[Bioperl-l] LocusLink IO
Allen Day
allenday@ucla.edu
Tue, 3 Dec 2002 02:59:02 -0800 (PST)
looks like a \r\n problem. did you happen to untar this file on a windows
or non-os-x-mac box, or do something else with it on one of these
platforms? i got nipped by this problem using winzip to decompress a
.tar.gz once. when i transferred the contents (a bunch of c source files)
over to a linux box, the compiler had problems reading them b/c the
newlines were mangled.
i would try doing the whole decompress/test process on a linux box, or see
if you can find a way to do a binary decompress on the files if you're
stuck doing it on old-mac/windows. good luck.
-ad
On Mon, 2 Dec 2002, Paul Boutros wrote:
> I followed the suggestion (I think from Allan Day) of extracting &
> diff'ing record 27 from the file. This is what I got:
>
> ===========================
> pcboutro@engmail[5] diff testLL.txt LL-sample.seq | more
> 43a44
> > UNIGENE: Hs.75741
> 46d46
> < UNIGENE: Hs.75741
> 52a53,54
> > BUTTON: homol.gif
> > LINK:
> http://www.ncbi.nlm.nih.gov/HomoloGene/homolquery.cgi?TEXT=26[loc]&TAXID
> =9606
> 133a136
> > UNIGENE: Hs.121521
> 136d138
> < UNIGENE: Hs.121521
> 144a147,148
> > BUTTON: homol.gif
> > LINK:
> http://www.ncbi.nlm.nih.gov/HomoloGene/homolquery.cgi?TEXT=27[loc]&TAXID
> =9606
> ==========================
>
> The file does indeed terminate with a >> but I didn't see any empty lines
> after that. I'll submit this as a bug report along with everything I've
> tested so far.
>
> Paul
>
> On Mon, 2 Dec 2002, Hilmar Lapp wrote:
>
> > Maybe an end of file (recognition-) problem. Could be pretty simple.

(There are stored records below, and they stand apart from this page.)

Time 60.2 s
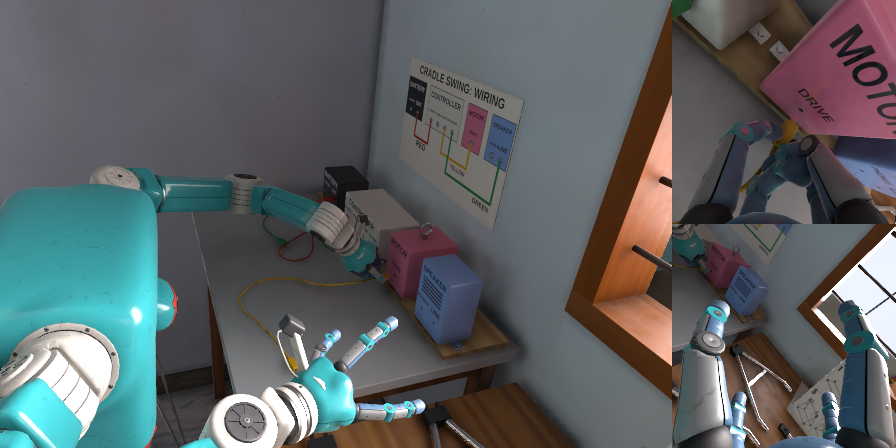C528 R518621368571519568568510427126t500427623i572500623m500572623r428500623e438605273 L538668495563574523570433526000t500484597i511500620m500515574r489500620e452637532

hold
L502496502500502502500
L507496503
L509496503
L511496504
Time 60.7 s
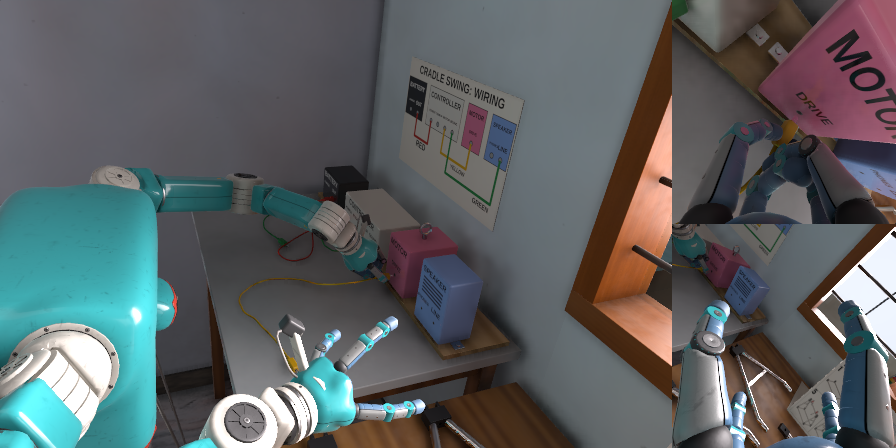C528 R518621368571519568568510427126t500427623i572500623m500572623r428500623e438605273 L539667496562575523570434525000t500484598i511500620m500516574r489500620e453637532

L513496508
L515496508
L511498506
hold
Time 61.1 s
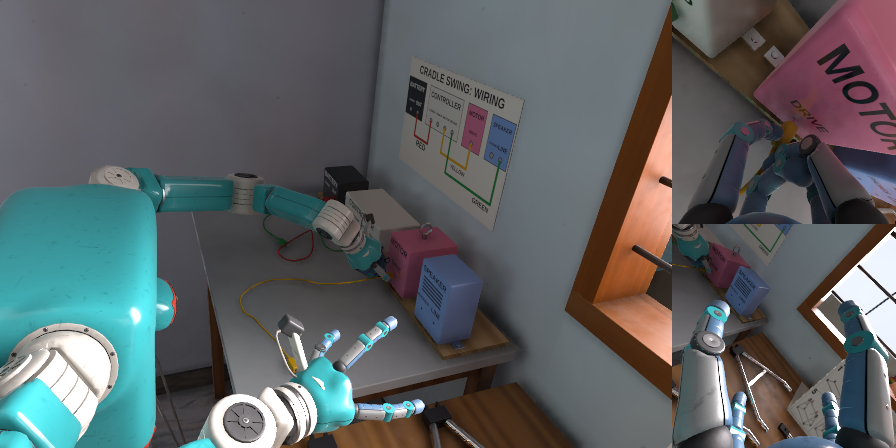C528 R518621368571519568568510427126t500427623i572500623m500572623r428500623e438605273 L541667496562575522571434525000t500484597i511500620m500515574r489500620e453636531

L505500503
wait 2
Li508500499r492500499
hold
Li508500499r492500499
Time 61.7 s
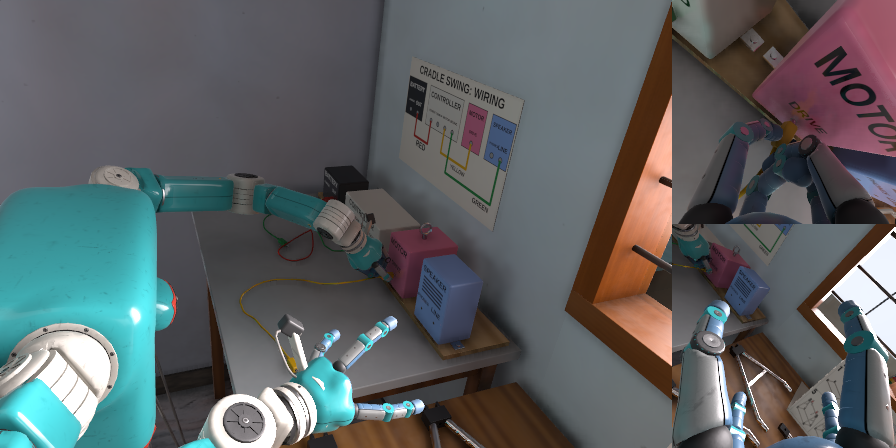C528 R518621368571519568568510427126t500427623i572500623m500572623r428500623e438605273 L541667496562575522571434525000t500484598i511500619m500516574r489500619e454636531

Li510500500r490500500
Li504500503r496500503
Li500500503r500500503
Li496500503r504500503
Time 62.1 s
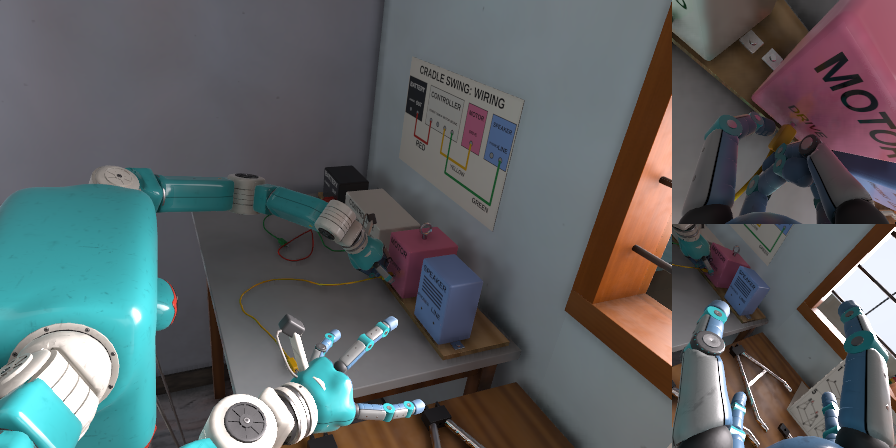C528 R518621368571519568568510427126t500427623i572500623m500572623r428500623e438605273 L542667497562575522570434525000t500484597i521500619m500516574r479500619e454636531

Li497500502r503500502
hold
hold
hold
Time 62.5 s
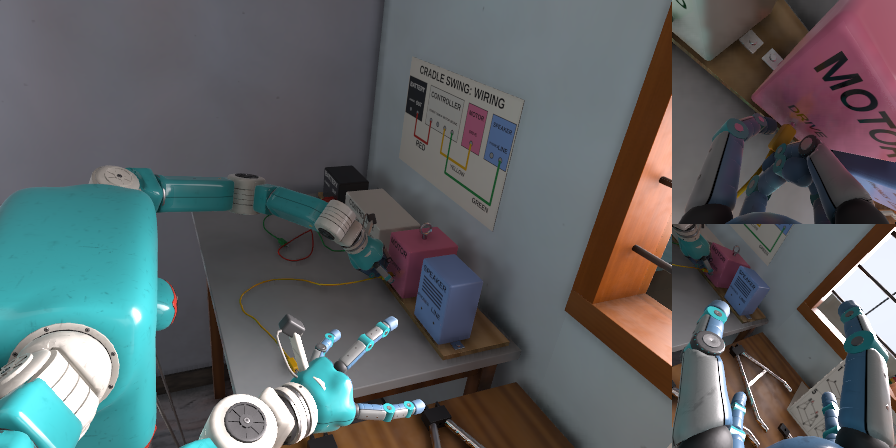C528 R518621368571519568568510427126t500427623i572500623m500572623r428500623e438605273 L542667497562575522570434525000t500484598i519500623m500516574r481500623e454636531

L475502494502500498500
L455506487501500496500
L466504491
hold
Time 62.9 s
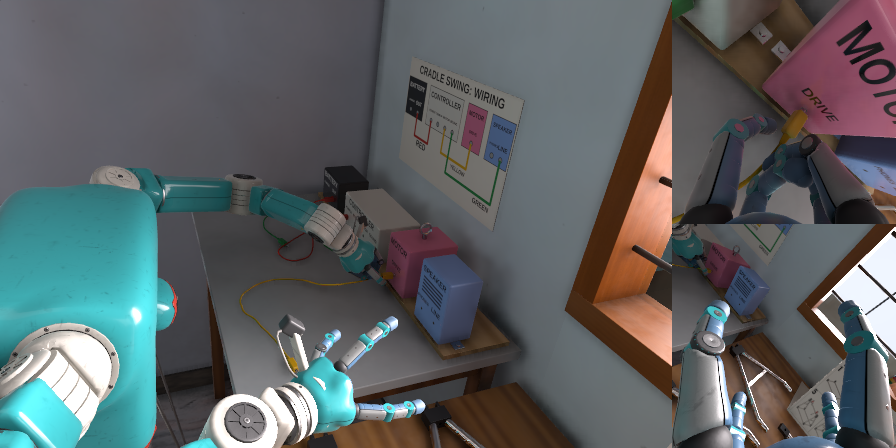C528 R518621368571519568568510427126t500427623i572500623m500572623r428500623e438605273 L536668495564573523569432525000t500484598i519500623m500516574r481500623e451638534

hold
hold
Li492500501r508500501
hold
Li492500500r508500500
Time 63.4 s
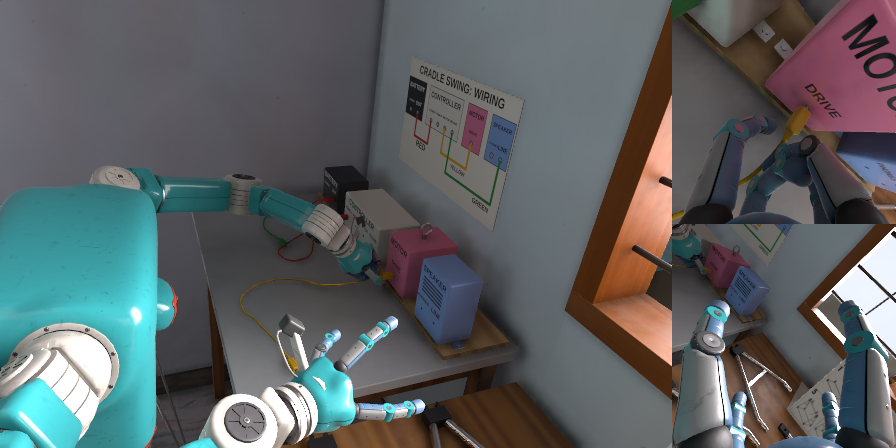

> > If you visit the end of your offending input file, are there strange
> > things or excessive empty lines? Does it terminate with a record
> > delimiter (>>)?
> >
> > I may not get a chance to investigate this before Wednesday. Can you
> > submit it as a bug report to make sure it's in the queue?
> >
> > -hilmar
> >
> > On Friday, November 29, 2002, at 02:52 PM, Paul Boutros wrote:
> >
> > > Hi again,
> > >
> > > I don't encounter any problems parsing the test file:
> > > t\data\LL-sample.seq
> > >
> > > If I run the LocusLink test
> > > c:\perl\bioperl-live> perl -w t\LocusLink.t
> > > 1..23
> > > ok 1
> > > ok 2
> > > Use of uninitialized value in pattern match (m//) at
> > > C:/Perl/site/lib/Bio\SeqIO\embl.pm line 384, <GEN0> line 2.
> > > Use of uninitialized value in transliteration (tr///) at
> > > C:/Perl/site/lib/Bio\SeqIO\embl.pm line 600, <GEN0> line 2.
> > > Use of uninitialized value in transliteration (tr///) at
> > > C:/Perl/site/lib/Bio\SeqIO\embl.pm line 603, <GEN0> line 2.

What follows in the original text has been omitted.